SQL was designed with tabular data and a relational model in mind, and free-form documents have neither of those properties. You can shoehorn full-text search functionality into SQL - that's what the likes of MySQL/PostgreSQL/SQLite do - and it's good enough in cases where search isn't a core competency. But it's awkward to use and subject to the limitations of a syntax catered to declarative queries and rigid schemas.
Google Search used to essentially be this, then they had to tack on finnicky AI systems to handling the parsing of unstructured queries, and that was a cost/time sink that swung the pendulum over to fully AI-native search. This is the pendulum swinging back the other way with a new generation of UX designers. And it'll swing back eventually, too.
A duckdb backend that can query something like Sourcebot would be swell.
I found this approach very interesting and was wondering if it could be applied to grep-based search for coding agents to increase speed and reduce LLM turns, but the part im not quite understanding is how the model will know enough about the codebase to construct a complicated multi-stage search pipeline based just on the prompt.
Maybe this is just different from web search, but it seems like the model needs sequential tool calls to know where to look next, and coding agents have already put in a lot of work to encourage parallel tool calling.
Coding agents prefer to do iterative search, I have yet to see them create a complex search script. They try different search cmds in parallel, evaluate their results and then refine or dive deeper.
This approach usually works great but I can see many use cases where a smarter search strategy may make sense especially to optimize context.
Wasn’t there work being done where a model could remove irrelevant context? Maybe these complex search scripts can help the model get the revenant files and then it can remove it.
Yeah I think this maps onto grep-based code search well. Right now agents grep, read the results, grep again, and every hit lands in context. This architecture turns that into one program: fan out the greps, filter and dedupe in the sandbox, hand back only what matters. The "won't know the codebase" worry flips around too.

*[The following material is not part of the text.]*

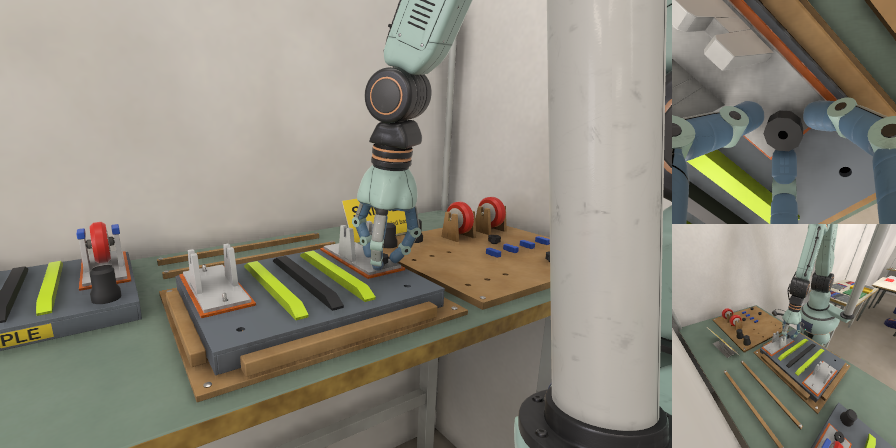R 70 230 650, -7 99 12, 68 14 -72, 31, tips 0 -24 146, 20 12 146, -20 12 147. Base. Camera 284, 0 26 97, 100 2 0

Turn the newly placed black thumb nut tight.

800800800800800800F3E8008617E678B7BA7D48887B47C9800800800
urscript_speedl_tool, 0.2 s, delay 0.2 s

The first program shouldn't be "find the bug," it should be "build me a map" (grep the file tree, import graph, symbols). That needs zero prior knowledge, then the model plans the real search over that map. So it's less about replacing sequential exploration and more about making each grep step way wider without flooding context
Claude code already fans out and sandboxes context by calling sub agents so I'm not sure this approach brings much benefit there. A complex search strategy only makes sense if the search is slow and compute intensive.
i find claude subagents are incredibly slow and the vast majority of that is inference time between tool calls
It feels like there will be some hard to deal with customer support issues related to limits. The generated Python code is unlikely to always run queries in an optimal way.

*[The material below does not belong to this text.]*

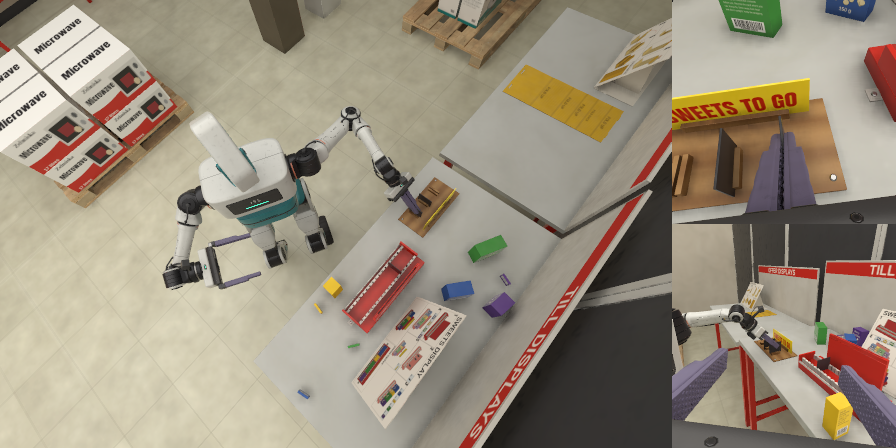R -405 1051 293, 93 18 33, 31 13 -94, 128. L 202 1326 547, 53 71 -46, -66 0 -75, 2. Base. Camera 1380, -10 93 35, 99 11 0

Normally you'd tell your customer they need to fix their code if they're doing something inefficient, but here, they didn't write the code and are presumably not expected to understand it.
It’s funny how many agentic things decompose into a DSPy RLM with specialized tools, although the tools here do the heavy lifting.

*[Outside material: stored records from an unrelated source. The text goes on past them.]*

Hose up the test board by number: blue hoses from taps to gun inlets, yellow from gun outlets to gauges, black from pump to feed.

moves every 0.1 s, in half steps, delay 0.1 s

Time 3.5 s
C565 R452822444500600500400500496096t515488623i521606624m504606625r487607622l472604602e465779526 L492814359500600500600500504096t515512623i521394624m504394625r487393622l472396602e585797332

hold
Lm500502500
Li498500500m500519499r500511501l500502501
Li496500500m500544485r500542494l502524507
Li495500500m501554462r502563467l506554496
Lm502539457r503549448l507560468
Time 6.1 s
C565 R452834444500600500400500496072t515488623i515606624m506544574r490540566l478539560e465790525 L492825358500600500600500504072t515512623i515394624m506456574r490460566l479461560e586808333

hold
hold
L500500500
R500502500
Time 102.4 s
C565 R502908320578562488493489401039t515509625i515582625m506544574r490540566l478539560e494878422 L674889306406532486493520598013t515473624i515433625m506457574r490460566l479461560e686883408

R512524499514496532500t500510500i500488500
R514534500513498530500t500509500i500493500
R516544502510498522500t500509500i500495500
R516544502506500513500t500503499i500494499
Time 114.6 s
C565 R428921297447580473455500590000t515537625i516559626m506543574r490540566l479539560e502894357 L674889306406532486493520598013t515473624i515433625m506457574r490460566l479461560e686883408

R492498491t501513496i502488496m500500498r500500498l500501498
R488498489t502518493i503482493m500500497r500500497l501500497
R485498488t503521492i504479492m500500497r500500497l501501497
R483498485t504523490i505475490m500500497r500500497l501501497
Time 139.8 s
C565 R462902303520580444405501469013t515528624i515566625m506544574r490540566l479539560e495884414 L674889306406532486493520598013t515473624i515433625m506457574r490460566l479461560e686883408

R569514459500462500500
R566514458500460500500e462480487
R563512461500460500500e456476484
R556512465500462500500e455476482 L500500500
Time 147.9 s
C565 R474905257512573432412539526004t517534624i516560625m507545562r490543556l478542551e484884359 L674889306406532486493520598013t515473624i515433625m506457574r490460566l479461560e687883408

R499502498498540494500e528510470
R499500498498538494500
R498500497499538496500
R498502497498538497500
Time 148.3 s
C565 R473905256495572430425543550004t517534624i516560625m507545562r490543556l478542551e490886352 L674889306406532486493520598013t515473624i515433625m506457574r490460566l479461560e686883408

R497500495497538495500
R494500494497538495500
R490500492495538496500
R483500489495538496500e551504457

How does this compare to something like cocoindex-code? That indexes your code for semantic searches.
Is there a need for this over simply providing a rich enough search API?
What kind of tool does one use to create flowchart graphics like these?
Perplexity still exists?
It is useful, so yes
[flagged]
Can you please not post AI-generated or AI-edited comments to HN? It's not allowed here - see https://news.ycombinator.com/newsguidelines.html#generated and https://news.ycombinator.com/item?id=47340079. Of course, it's impossible to know for sure what was LLM processed, but your posts are getting classified that way and, on inspection, this does seem justified.
(Your earlier comments were, of course, fine.)